For more than a year, Karthick A, 25, held the same job as a front office manager at a bus travel company in Chennai. At first, when he was learning the ropes, it seemed interesting but he soon got bored and started looking for a new job, and more importantly, a salary higher than 9,000 a month.
Two weeks ago, he came across an ad for a blue-collar job portal and on a whim, signed up, saying he wanted to work in sales. This week, he landed a sales job at a small chemicals manufacturing company in the city. "My friends say there's more growth in a sales job. So I'm giving it a shot," he says.
A number of
startups are linking low-skilled
job seekers with employers, bringing a semblance of formality to a largely unorganized sector that depended on word-of-mouth.
Job seekers create a profile and employers, who create a list of positions they are hiring for, are matched by the startup's software. It's faster than going through an old-world hiring agency to find entry-level sales staff, drivers,
BPO employees, nurses or maids, and neither job seeker nor employer has to pay the mandatory one-month salary as commission to the agency .

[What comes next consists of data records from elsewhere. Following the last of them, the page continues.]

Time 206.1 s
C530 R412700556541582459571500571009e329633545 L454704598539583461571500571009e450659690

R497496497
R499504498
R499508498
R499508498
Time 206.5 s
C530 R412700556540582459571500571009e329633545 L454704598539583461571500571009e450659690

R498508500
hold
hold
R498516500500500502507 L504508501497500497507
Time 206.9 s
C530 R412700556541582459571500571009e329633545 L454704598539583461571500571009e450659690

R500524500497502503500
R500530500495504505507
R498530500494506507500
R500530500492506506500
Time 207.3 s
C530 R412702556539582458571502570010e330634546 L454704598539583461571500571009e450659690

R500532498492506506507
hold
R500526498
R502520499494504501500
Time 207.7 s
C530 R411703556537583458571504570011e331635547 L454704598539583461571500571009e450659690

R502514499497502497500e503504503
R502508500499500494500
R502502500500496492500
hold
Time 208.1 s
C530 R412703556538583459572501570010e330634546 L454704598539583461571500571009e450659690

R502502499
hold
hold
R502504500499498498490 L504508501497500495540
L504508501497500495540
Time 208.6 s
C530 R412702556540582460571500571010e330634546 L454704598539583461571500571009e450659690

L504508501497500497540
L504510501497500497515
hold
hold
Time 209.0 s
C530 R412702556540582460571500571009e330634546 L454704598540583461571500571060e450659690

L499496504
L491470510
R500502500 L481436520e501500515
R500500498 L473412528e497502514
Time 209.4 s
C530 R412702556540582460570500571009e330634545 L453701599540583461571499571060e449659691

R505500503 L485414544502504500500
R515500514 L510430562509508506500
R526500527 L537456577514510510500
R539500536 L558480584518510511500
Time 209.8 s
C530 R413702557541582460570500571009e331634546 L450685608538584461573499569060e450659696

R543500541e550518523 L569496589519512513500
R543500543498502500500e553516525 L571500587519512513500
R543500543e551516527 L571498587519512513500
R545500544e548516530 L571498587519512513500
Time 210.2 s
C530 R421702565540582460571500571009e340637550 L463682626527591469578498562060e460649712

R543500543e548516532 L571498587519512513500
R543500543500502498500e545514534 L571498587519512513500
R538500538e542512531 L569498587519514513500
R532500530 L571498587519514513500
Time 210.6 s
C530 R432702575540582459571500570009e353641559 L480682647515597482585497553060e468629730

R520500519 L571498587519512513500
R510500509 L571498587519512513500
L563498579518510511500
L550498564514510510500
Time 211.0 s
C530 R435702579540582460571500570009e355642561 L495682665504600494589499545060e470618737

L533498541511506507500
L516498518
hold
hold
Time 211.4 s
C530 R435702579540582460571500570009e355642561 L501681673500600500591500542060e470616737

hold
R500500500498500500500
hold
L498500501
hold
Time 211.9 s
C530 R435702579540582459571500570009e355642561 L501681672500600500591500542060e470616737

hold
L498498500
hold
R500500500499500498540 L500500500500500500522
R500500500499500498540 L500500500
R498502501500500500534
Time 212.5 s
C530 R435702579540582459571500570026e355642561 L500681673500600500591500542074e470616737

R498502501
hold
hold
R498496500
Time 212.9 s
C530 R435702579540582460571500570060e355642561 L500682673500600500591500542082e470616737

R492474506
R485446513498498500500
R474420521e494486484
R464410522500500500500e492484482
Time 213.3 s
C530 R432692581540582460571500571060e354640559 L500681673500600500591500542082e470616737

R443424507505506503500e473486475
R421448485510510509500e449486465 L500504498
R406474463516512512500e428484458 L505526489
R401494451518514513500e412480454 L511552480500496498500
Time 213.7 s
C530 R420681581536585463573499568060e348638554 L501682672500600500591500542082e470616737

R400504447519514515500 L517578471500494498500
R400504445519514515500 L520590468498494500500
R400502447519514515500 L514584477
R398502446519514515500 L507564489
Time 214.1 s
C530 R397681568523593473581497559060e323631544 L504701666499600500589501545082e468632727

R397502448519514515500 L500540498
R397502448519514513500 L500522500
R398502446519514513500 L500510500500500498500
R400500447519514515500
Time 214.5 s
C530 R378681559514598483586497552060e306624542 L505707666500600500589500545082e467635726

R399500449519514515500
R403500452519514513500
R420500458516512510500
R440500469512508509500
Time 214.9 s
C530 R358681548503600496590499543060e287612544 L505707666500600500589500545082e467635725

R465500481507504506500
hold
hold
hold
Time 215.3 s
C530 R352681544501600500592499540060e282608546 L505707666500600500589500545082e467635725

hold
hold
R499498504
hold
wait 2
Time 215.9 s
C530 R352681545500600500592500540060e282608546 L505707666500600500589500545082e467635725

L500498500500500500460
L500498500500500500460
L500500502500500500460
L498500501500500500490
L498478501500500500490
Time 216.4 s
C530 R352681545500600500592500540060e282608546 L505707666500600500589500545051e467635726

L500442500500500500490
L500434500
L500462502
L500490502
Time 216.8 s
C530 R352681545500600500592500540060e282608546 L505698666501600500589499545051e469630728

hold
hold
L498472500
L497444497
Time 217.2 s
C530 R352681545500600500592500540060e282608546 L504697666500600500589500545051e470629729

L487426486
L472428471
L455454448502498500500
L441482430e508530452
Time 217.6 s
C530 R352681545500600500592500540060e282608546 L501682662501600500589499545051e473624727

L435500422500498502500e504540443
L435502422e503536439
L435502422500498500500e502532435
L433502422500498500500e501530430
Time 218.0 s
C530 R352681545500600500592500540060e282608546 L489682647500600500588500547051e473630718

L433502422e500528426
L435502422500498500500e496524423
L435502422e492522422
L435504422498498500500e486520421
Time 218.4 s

Karthick, for instance, is thrilled to find that his new employer, Suganj Eco Chemicals, will provide him performance-based incentives.
V Ganesh, co-founder of Suganj, says Karthick is his fourth hire from the Babajob platform. Earlier, Ganesh used to place newspaper advertisements or go to consultants and agencies to find staff but rarely found the right candidates. "I decided to try my luck online about five months ago. It's so much more professional. You pay them, they run a campaign for 15 days and meticulously work towards finishing the task," says Ganesh.
Staying lean with techBasic registration and searches are free but for a few thousand rupees, the online platforms provide data-driven matching and other hiring services. Technology helps the companies stay lean even when they have lakhs of users on the platform. Job aspirants are filtered by parameters such as experience, location, salary, and languages known. The biggest clients are small and medium businesses and the demand is for sales people, delivery boys, mechanics with ITI diplomas, drivers, office boys and cashiers. Industry estimates put the demand for blue-collar and entry-level white-collar jobs at 20 crore a year, and the market at $15 billion.
"The average age of an Indian is 28 -that's the face of a workforce that is rapidly moving from the countryside to the cities. The blue-collar job search space is waiting to explode and the corporates are increasingly looking at online platforms for scale and speed," says Rutvik Doshi, partner at Inventus Capital Partners, which has invested in
Aasaanjobs.
The country's smartphone revolution has enabled the change. Babajob, founded in 2007, has 70 lakh profiles of job seekers and 50,000 employers on its site. Online classifieds platform
Quikr has 60 lakh profiles on its jobs vertical, which it launched early last year. "The last two years have been transformative with many people choosing to search for a job online first," says Sean Blagsvedt, CEO and founder of Babajob. While funding to Indian startups has been tapering off, the blue collar job portals say they are generating sufficient cash to be on safe ground. Pranay Chulet, founder and CEO of Quikr, expects his jobs vertical to turn profitable this year. "QuikrJobs will start supporting our growth investments in other verticals," Chulet says. Doshi of Inventus says, "There is not much competition as there are no big players in the offline world. It is similar to the well-established Naukri model (a profitable online white collar job firm) and a cash-generating platform."
Language troubleThe companies' biggest challenge is to on-board a workforce that still is not familiar with the online medium and not comfortable with English. "We don't always understand their needs. Most job seekers contact the local consultant or ask their friends to tip them off," says Abhishek Srivastava, who started Kickstart Jobs with Samriddhi Malhotra last year.